Sacramento and its busy riverfront, about 1850
Rivers linked the gold-mining regions with San Francisco and were vital to mining operations. Steamboats were shipped around Cape Horn in 1849 and 1850 to work the inland waterways. The Senator, seen in this view of booming Sacramento, came from Boston and made an amazing $600,000 carrying supplies and people in its first year in California.
Ships under the City
Many gold rush ships were abandoned in Yerba Buena Cove and used as storeships and hotels, and for other purposes. Others were sunk and, over time, San Francisco was built on top of them. Later construction projects revealed the remains of several ships under the city.
In 2001, the General Harrison, an 1840 vessel built in Newburyport, Massachusetts, was discovered underground near downtown San Francisco.

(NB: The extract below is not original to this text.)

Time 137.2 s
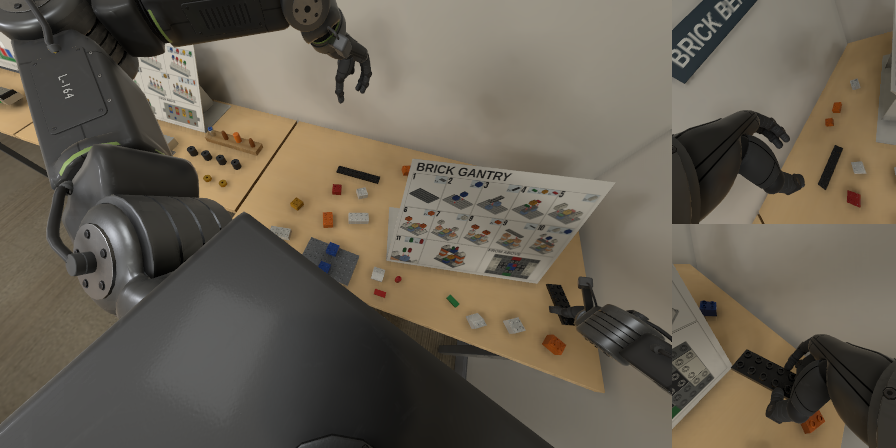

Maritime historians studied the ship before it was covered again, this time by an 11-story building.
Abandoned vessels in Yerba Buena Bay, San Francisco, 1853
In April 1850, a harbormaster’s estimate counted 62,000 people from across the globe arriving in San Francisco by ship in the preceding 12 months. Hundreds of ships lay abandoned, their passengers and crews out searching for gold.
Miners at the head of Auburn Ravine, 1852
California’s opportunities drew people from all 31 U.S. states and at least 25 foreign countries. Southern China was closer by sea than any city on the American East Coast, and some 20,000 male immigrants arrived from China in 1852 alone. They met widespread discrimination from white settlers. But the same prejudice that limited where they could live and work fostered strong, self-reliant Chinese communities in San Francisco and elsewhere.